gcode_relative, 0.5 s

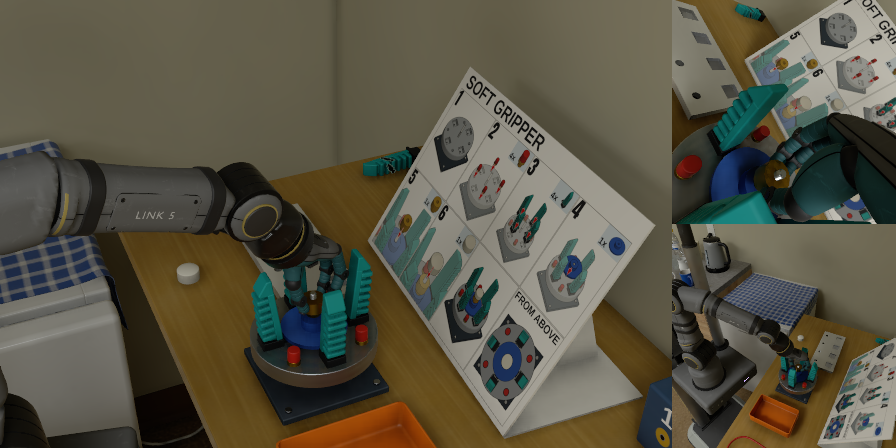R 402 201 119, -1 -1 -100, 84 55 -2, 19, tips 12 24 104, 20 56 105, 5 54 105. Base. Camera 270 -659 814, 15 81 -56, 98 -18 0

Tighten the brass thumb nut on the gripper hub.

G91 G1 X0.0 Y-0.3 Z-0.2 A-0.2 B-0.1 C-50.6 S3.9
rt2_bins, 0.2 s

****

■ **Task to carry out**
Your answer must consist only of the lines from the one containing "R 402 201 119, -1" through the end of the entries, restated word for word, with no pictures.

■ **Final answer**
R 402 201 119, -1 -1 -100, 84 55 -2, 19, tips 12 24 104, 20 56 105, 5 54 105. Base. Camera 270 -659 814, 15 81 -56, 98 -18 0

Tighten the brass thumb nut on the gripper hub.

G91 G1 X0.0 Y-0.3 Z-0.2 A-0.2 B-0.1 C-50.6 S3.9
rt2_bins, 0.2 s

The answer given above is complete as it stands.